/ 16 December 2012

Mangaung Maskandi: Who are you calling an intellectual zombie?

Mangaung Maskandi: Who Are You Calling An Intellectual Zombie?

Met an old friend from the last conference at Polokwane in 2007, Sanele Moroka.That counter-revolutionary rag, the Mail & Guardian made Moroka insufferably popular at Polokwane by printing his daily diary.

Now, more than ever, Moroka resembles his namesake, the ANC president that no one really wanted, James. Five years ago Moroka was a man wanting to be a woman and keen on a sex change. It didn't work out. Now he just wants Change.

Anyway, I don't have much time for his troubles, thanks to the relentless choir practice schedule that the Nkandla Brigade comrades have arranged. Nonetheless, I must record that Moroka's main purpose at Polokwane, much like your Khulubuse Zumas, was to build the sort of relationships that would lead to raising enough sugar-daddy funding for an operation.

Sadly, it was botched. I found Sabelo wandering around the University of the Free State campus, a gibbering wreck during the registration of ANC delegates on Saturday: instead of going for his raisins, it seems the state doctors removed his nut. Lobotomies are not fun.

I must diarise dropping by policy discussions on healthcare to raise this with the comrades – if I can find the time. These smooth Forces for Change tsotsis make out that us delegates from KwaZulu-Natal are just a herd of voting cattle here to drink, eat and vote, but we've been working hard practising our songs too.

It's been a six-hour day singing-training schedule since the policy conference in June and I've already learnt one whole new song.
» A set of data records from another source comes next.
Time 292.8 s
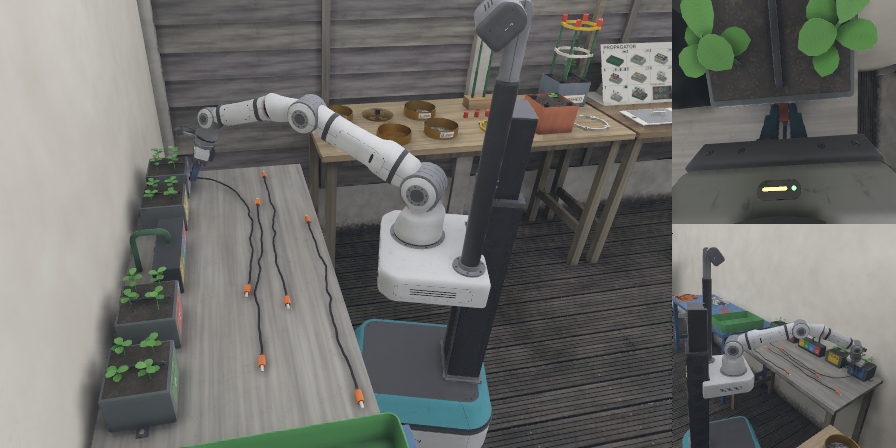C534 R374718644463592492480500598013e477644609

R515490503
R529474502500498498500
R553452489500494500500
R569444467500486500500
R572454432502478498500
Now that is commitment to the national democratic revolution. National conferences are not unlike maskandi concerts, anyway: lots of jiving and preaching and – despite the absence of umqombothi – enough liquor to make even the president's third wife, the swollen one who looks like she's constantly having an allergic reaction to seafood, look a little fetchier.
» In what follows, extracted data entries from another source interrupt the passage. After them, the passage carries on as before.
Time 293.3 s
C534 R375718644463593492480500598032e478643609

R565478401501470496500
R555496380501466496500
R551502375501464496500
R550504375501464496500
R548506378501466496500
And u-JZ is a damn fine choirmaster – which is why I'm backing him for a second term. Was there a dry eye in the house when he broke into song remembering Madiba at the start of the national conference on Sunday? "Nelson Mandela told his supporters that this journey is very long and he told them that they will meet on Freedom Day." Sniff. That voice. How the delegates cheered. A few more songs and a shorter speech would have gone down well, though. I must propose that the party releases an album every month – music feeds the hungry much more than bread ever will.

On a different note,  I'm tired of these smooth-as-Blue-Label Forces of Change tsotsis suggesting that people like Moroka and I are intellectual zombies and that there is a paucity of ideas and rationality in the ANC. So Trevor Manuel has declined nomination to the NEC, as has Jeremy Cronin – who needs them, mah Com'? Cronin is no match for the likes of Moroka – the comrade's poems are too short, and he seems to think there are problems with our national democratic revolution.

I mean, who writes this sort of intellectual fluff, like his 1999 poem, The Trouble With Revolutionism

We were seized with revolution
We almost entirely forgot reform… 
Of family, workplace, bureaucracy, police force …
Having abolished the bosses, 
We became the bosses.

(In the name of the workers, of course)

The Prez is doing a great job of transforming our national intelligence and police – and I got my new identity book in a month. uJZ said at his opening address that this is one of the major gains during his administration. 

Hayi! Give me Big Nuz over Cronin any day. Now that is urban poetry for the new generation – these so called "intellectuals" are out of touch. 

Cyril Ramaphosa and Patrice Motsepe are the sort of bosses we want in the mining sector, m'chana. I mean, Motsepe looks after his workers. That R25-million handshake to get rid of Johan Neeskens as Mamelodi Sundowns coach must surely be the new standard for the miners at African Rainbow Minerals?

A comrade from the Western Cape was telling me on the way to the conference opening that uJZ knows the poor. "Zuma is a man of the people who knows what is happening on the ground – these intellectuals like Manuel do not, that is why they can't respond to the economic needs of the people, so it's not that big a loss if he is not on the NEC."

Sharp analysis, m'chana. Which is why I'm glad the government is allegedly spending all of that R240-million on Zuma's Nkandla kraal – the president needs to be in air-conditioned comfort when he deals with the problems of the rural poor.

And anyway as JZ said, we've grown membership from 400 000 in the 1990s to around 1.2-million today.

These comrades know that ANC membership means poverty alleviation through positions in government, jobs and tenders. Now how is that stupid, stupid?

Nkosi Luthuli is a Maskandi artist from KwaZulu-Natal, a branch delegate and the Mail & Guardian's undercover diarist at the conference.